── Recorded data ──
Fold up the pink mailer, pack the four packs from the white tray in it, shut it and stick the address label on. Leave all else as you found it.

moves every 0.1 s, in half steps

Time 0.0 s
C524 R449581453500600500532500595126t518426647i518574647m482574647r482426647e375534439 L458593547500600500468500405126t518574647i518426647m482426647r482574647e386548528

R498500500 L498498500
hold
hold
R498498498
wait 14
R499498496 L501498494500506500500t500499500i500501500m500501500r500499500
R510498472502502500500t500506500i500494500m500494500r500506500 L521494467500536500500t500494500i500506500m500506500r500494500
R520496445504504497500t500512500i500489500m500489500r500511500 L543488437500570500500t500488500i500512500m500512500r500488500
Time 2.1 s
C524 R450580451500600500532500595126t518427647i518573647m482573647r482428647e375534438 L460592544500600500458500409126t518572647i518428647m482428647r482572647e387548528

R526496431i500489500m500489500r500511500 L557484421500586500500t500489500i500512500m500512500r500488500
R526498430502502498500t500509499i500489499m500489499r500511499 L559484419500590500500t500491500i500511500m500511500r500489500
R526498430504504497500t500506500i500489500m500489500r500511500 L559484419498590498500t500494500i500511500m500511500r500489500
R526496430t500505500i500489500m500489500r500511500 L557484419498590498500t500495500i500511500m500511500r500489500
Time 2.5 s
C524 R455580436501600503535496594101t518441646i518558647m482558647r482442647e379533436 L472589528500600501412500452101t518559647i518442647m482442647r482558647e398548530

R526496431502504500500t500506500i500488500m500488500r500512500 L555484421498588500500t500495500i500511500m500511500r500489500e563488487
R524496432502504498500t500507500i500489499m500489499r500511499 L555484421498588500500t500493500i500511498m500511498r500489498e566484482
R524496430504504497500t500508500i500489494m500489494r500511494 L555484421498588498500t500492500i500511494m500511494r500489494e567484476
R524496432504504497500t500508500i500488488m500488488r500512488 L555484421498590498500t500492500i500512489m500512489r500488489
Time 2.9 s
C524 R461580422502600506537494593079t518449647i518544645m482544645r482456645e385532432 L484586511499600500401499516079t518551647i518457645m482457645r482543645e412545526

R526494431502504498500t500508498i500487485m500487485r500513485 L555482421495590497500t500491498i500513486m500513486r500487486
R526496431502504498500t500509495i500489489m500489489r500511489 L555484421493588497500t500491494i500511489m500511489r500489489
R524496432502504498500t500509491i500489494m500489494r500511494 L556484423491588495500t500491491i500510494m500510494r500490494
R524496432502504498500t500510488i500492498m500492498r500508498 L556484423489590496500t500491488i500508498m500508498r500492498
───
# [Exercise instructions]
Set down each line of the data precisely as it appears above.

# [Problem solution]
Fold up the pink mailer, pack the four packs from the white tray in it, shut it and stick the address label on. Leave all else as you found it.

moves every 0.1 s, in half steps

Time 0.0 s
C524 R449581453500600500532500595126t518426647i518574647m482574647r482426647e375534439 L458593547500600500468500405126t518574647i518426647m482426647r482574647e386548528

R498500500 L498498500
hold
hold
R498498498
wait 14
R499498496 L501498494500506500500t500499500i500501500m500501500r500499500
R510498472502502500500t500506500i500494500m500494500r500506500 L521494467500536500500t500494500i500506500m500506500r500494500
R520496445504504497500t500512500i500489500m500489500r500511500 L543488437500570500500t500488500i500512500m500512500r500488500
Time 2.1 s
C524 R450580451500600500532500595126t518427647i518573647m482573647r482428647e375534438 L460592544500600500458500409126t518572647i518428647m482428647r482572647e387548528

R526496431i500489500m500489500r500511500 L557484421500586500500t500489500i500512500m500512500r500488500
R526498430502502498500t500509499i500489499m500489499r500511499 L559484419500590500500t500491500i500511500m500511500r500489500
R526498430504504497500t500506500i500489500m500489500r500511500 L559484419498590498500t500494500i500511500m500511500r500489500
R526496430t500505500i500489500m500489500r500511500 L557484419498590498500t500495500i500511500m500511500r500489500
Time 2.5 s
C524 R455580436501600503535496594101t518441646i518558647m482558647r482442647e379533436 L472589528500600501412500452101t518559647i518442647m482442647r482558647e398548530

R526496431502504500500t500506500i500488500m500488500r500512500 L555484421498588500500t500495500i500511500m500511500r500489500e563488487
R524496432502504498500t500507500i500489499m500489499r500511499 L555484421498588500500t500493500i500511498m500511498r500489498e566484482
R524496430504504497500t500508500i500489494m500489494r500511494 L555484421498588498500t500492500i500511494m500511494r500489494e567484476
R524496432504504497500t500508500i500488488m500488488r500512488 L555484421498590498500t500492500i500512489m500512489r500488489
Time 2.9 s
C524 R461580422502600506537494593079t518449647i518544645m482544645r482456645e385532432 L484586511499600500401499516079t518551647i518457645m482457645r482543645e412545526

R526494431502504498500t500508498i500487485m500487485r500513485 L555482421495590497500t500491498i500513486m500513486r500487486
R526496431502504498500t500509495i500489489m500489489r500511489 L555484421493588497500t500491494i500511489m500511489r500489489
R524496432502504498500t500509491i500489494m500489494r500511494 L556484423491588495500t500491491i500510494m500510494r500490494
R524496432502504498500t500510488i500492498m500492498r500508498 L556484423489590496500t500491488i500508498m500508498r500492498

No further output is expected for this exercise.